Fenoldopam (SKF 82526 J) is a selective DA-1 receptor agonist and thus of a potential benefit for promoting afterload reduction, renal vasodilatation, and diuresis in congestive heart failure. To examine the acute effects of fenoldopam in heart failure, studies were performed in control rabbits (n = 6) and in rabbits with chronic congestive heart failure (CHF, n = 6) induced by adriamycin treatment. Cardiovascular variables and regional blood flows were determined before and after an infusion of fenoldopam (150 micrograms/kg total dose). Resting hemodynamics differed in CHF and control groups. In the CHF group, mean arterial pressure (MAP), cardiac output (CO), and stroke volume (SV) were reduced and right atrial pressure (RAP), left ventricular end-diastolic pressure (LVEDP), and total peripheral resistance (TPR) were increased. Renal blood flow was much reduced in the CHF as compared with the control group (5.1 +/- 0.8 vs. 9.1 +/- 0.6 ml/min.g, p less than 0.05). Similar falls in MAP were noted after fenoldopam in CHF (-13 +/- 2%) and control rabbits (-12 +/- 3%) due to falls in TPR. An increase in CO was observed in both groups, the rise being more pronounced in the CHF group (22 vs. 12%). Heart rate was unchanged by fenoldopam in CHF rabbits but increased in controls. After fenoldopam, CHF rabbits exhibited significantly greater increases in blood flow to each of the three vascular beds studied: renal (113 +/- 27% vs. 7 +/- 13%), mesenteric (249 +/- 60% vs. 15 +/- 19%) and cerebral (145 +/- 13% vs. 12 +/- 12%). Plasma renin and norepinephrine (NE) levels increased after fenoldopam in both control and CHF rabbits. These results show that acute administration of fenoldopam produces favourable systemic and regional hemodynamic responses in rabbits with low output heart failure. However, long-term benefit remains to be demonstrated, particularly considering the hormonal responses.

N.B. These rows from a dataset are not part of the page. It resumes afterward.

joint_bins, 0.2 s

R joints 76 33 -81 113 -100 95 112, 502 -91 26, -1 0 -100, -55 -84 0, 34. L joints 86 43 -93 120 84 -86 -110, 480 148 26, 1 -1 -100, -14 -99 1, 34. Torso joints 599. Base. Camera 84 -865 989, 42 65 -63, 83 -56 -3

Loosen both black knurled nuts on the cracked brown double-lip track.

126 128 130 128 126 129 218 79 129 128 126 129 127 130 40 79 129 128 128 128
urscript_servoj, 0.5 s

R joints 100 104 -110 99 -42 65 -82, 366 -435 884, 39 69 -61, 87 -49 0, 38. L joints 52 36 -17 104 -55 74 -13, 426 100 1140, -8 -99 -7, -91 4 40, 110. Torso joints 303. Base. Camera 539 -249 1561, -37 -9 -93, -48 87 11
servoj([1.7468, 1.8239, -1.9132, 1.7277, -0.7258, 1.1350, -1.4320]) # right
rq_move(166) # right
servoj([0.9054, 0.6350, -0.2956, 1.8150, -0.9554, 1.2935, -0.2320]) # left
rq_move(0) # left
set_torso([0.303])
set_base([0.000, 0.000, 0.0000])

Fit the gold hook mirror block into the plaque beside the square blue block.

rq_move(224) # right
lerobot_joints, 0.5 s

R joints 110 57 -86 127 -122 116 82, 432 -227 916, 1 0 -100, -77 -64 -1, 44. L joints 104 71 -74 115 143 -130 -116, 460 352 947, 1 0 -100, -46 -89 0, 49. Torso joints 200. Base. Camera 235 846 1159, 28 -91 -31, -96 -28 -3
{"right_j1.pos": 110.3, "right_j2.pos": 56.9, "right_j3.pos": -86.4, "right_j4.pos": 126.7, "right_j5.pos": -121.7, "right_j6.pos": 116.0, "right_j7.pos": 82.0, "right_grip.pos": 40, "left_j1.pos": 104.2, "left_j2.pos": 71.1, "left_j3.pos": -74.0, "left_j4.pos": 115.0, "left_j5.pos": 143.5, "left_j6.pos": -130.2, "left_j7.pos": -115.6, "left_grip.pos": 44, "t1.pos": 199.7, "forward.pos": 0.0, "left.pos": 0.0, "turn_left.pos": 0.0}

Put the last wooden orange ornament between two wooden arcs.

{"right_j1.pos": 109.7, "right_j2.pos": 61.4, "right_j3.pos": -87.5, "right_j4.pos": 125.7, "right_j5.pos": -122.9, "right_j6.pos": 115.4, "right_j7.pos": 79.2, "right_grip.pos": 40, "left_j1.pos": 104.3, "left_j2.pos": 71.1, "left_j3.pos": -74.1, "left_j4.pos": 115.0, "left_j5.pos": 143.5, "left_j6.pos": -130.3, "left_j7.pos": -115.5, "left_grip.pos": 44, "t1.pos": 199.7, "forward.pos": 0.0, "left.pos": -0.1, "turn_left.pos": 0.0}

非诺多泮(SKF 82526 J)是一种选择性DA-1受体激动剂,因此对于促进充血性心力衰竭患者的后负荷降低、肾血管舒张和利尿可能有益。为了研究非诺多泮在心力衰竭中的急性作用,对对照组家兔(n = 6)和经阿霉素治疗诱导的慢性充血性心力衰竭(CHF,n = 6)家兔进行了研究。在输注非诺多泮(总剂量150微克/千克)前后测定心血管变量和局部血流量。CHF组和对照组的静息血流动力学不同。在CHF组中,平均动脉压(MAP)、心输出量(CO)和每搏量(SV)降低,右心房压(RAP)、左心室舒张末期压力(LVEDP)和总外周阻力(TPR)升高。与对照组相比,CHF组的肾血流量显著减少(5.1±0.8对9.1±0.6毫升/分钟·克,p<0.05)。由于TPR下降,CHF家兔(-13±2%)和对照家兔(-12±3%)在输注非诺多泮后MAP出现类似下降。两组均观察到CO增加,CHF组的升高更为明显(22%对12%)。非诺多泮对CHF家兔的心率无影响,但使对照家兔的心率增加。输注非诺多泮后,CHF家兔所研究的三个血管床中的每一个的血流量均显著增加:肾(113±27%对7±13%)、肠系膜(249±60%对15±19%)和脑(145±13%对12±12%)。在对照和CHF家兔中,输注非诺多泮后血浆肾素和去甲肾上腺素(NE)水平均升高。这些结果表明,急性给予非诺多泮可在低输出量心力衰竭家兔中产生有利的全身和局部血流动力学反应。然而,长期益处仍有待证实,尤其是考虑到激素反应。